Installation is straight forward, get the VDP OVA from VMware bundled with vSphere and deploy the appliance to a host in your environment. I had some issues with my small home lab, DNS needs to be set up and configured correctly with both forward and reverse lookups. Since I don’t have DNS in my lab I was not able to get passed the initial configuration wizard in the VDP, merely altering the hosts file was not enough. But as usual, whenever I need to google a problem I always wind up on William Lam’s webpage – Thanks William! (note to self: Set the web browser start page to virtuallyghetto.com and save valuable time).

VMware has some best practices when deploying VDP:

    • For a better performance of vSphere Data Protection in a high-scaled environment, where Data Domain is the destination or the target, use the following reference to deploy the number of virtual machines according to the capacity of vSphere Data Protection appliance:
vSphere Data Protection Appliance Capacity Number of Virtual Machines to Deploy
0.5 TB 20
1 TB 30
2 TB 40
4 TB 80
8 TB 100
  • For effective load balancing, deploy a maximum of 10 vSphere Data Protection appliances with 100 virtual machines per vSphere Data Protection appliance, in a single vCenter Server domain.
  • In a large environment, deploy a maximum of 8 proxies per vSphere Data Protection appliance regardless the size of the vSphere Data Protection appliances.
  • For better performance of backups and restores, limit the size of each virtual machine to a maximum of 2 TB.

Installing and configuring the VDP:

Once deployed and configured management of jobs are done using the vSphere web client, first thing to do is to connect to the VDP from the web client:

When connected you have a few options, creating a new backup job, verifying a backup job or restoring a backup. You can also download ”Application Backup clients” which can be useful when managing VMs running SQL, Exchange or Sharepoint. The purpose of the agents are to get application consistent backup of VM and have the logs being truncated afterwards.
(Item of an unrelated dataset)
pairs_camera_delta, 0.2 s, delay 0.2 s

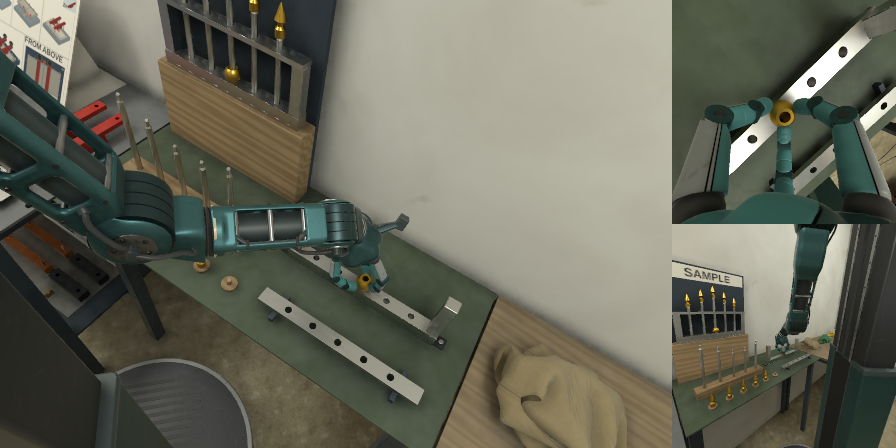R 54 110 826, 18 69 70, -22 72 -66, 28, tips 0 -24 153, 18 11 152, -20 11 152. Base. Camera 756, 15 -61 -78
When you click on the Application Backup clients you end up on the configuration page of the VDP, at the bottom there are links to the individual clients. And on this page you can configure email settings or check log files as well if needed.

Creating a backup job is pretty easy, go through the wizard a change settings, select either ”Guest images” or ”Applications”. If you select Applications you can select what application and specific database you need to back up.

Select what to backup, entire VM or individual disks.

Now you select which VMs to backup, either select individual VMs or a parent container such as a resource pool or a host (or indeed the entire vCenter server). This is where I find myself questioning VMware’s approach a bit. Why can’t you use folders or tags? Grouping VMs in resource pools just for the sake of backup is a bad thing, resource pools are for dividing up resources and should never be used as a ”backup grouping mechanism”. No Tags, folders and so on? Really VMware? Eat your own dog food.

Next you set up the schedule for the backup, you can only set up one backup/restore point per day at most. So you can’t really have advanced scheduling, is backing up a VM once a day good enough? If so then it’s not a problem.

Next, select how long you’d like to keep the restore point. You can either select a simple set up where you set how many days you store the backup or to a specific date but you also have the option of creating a GFS set up. A Grandfather, Father, Son backup is used if you’d like to save weekly, monthly or yearly backups. Nice!

Give the backup job a meaningful name.

Verify that everything is ok.

There you have it, quick and easy to set up. The GUI shows all your available backup jobs on the specific VDP.

Once the backup has been performed you might want to verify that the backup is actually useful, that it can be restored if need be.

Create a new backup verification job.

Select the virtual machines you want to verify.

A heartbeat test will be performed, i.e. the virtual machine will be powered on and VMware will verify that it has a heartbeat to the host (meaning that the operating system of the virtual machine actually started and that the VMware tools service started as well, which will indicated that we have a running OS). But if you provide a script of your own, and have it placed inside the VM you can basically test anything you want. You can perform a much more comprehensive and advanced test for your VMs with a script.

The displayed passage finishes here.